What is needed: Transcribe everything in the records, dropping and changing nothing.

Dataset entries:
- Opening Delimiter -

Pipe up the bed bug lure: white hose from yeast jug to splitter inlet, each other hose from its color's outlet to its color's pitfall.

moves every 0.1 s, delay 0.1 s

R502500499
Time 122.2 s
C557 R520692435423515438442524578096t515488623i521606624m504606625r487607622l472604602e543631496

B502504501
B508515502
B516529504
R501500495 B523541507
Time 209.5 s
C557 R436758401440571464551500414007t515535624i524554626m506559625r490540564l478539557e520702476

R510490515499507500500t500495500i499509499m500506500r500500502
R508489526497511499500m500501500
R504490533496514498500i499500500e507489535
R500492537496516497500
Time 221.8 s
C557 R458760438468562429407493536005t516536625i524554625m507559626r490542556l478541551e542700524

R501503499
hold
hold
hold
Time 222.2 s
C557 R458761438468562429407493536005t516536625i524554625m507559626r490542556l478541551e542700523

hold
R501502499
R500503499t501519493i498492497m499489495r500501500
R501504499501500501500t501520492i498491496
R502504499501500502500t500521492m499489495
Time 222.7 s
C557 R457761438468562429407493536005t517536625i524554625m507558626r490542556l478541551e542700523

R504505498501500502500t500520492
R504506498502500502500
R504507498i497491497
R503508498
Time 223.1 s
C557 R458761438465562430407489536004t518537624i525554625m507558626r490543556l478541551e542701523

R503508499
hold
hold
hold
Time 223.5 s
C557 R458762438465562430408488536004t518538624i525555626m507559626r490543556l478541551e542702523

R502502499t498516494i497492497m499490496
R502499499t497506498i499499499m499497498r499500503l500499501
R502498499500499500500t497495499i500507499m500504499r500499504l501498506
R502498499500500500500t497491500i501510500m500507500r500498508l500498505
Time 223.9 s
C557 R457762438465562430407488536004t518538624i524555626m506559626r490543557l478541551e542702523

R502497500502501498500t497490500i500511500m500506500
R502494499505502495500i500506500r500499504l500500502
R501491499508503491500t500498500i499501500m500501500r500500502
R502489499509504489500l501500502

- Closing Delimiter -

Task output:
Pipe up the bed bug lure: white hose from yeast jug to splitter inlet, each other hose from its color's outlet to its color's pitfall.

moves every 0.1 s, delay 0.1 s

R502500499
Time 122.2 s
C557 R520692435423515438442524578096t515488623i521606624m504606625r487607622l472604602e543631496

B502504501
B508515502
B516529504
R501500495 B523541507
Time 209.5 s
C557 R436758401440571464551500414007t515535624i524554626m506559625r490540564l478539557e520702476

R510490515499507500500t500495500i499509499m500506500r500500502
R508489526497511499500m500501500
R504490533496514498500i499500500e507489535
R500492537496516497500
Time 221.8 s
C557 R458760438468562429407493536005t516536625i524554625m507559626r490542556l478541551e542700524

R501503499
hold
hold
hold
Time 222.2 s
C557 R458761438468562429407493536005t516536625i524554625m507559626r490542556l478541551e542700523

hold
R501502499
R500503499t501519493i498492497m499489495r500501500
R501504499501500501500t501520492i498491496
R502504499501500502500t500521492m499489495
Time 222.7 s
C557 R457761438468562429407493536005t517536625i524554625m507558626r490542556l478541551e542700523

R504505498501500502500t500520492
R504506498502500502500
R504507498i497491497
R503508498
Time 223.1 s
C557 R458761438465562430407489536004t518537624i525554625m507558626r490543556l478541551e542701523

R503508499
hold
hold
hold
Time 223.5 s
C557 R458762438465562430408488536004t518538624i525555626m507559626r490543556l478541551e542702523

R502502499t498516494i497492497m499490496
R502499499t497506498i499499499m499497498r499500503l500499501
R502498499500499500500t497495499i500507499m500504499r500499504l501498506
R502498499500500500500t497491500i501510500m500507500r500498508l500498505
Time 223.9 s
C557 R457762438465562430407488536004t518538624i524555626m506559626r490543557l478541551e542702523

R502497500502501498500t497490500i500511500m500506500
R502494499505502495500i500506500r500499504l500500502
R501491499508503491500t500498500i499501500m500501500r500500502
R502489499509504489500l501500502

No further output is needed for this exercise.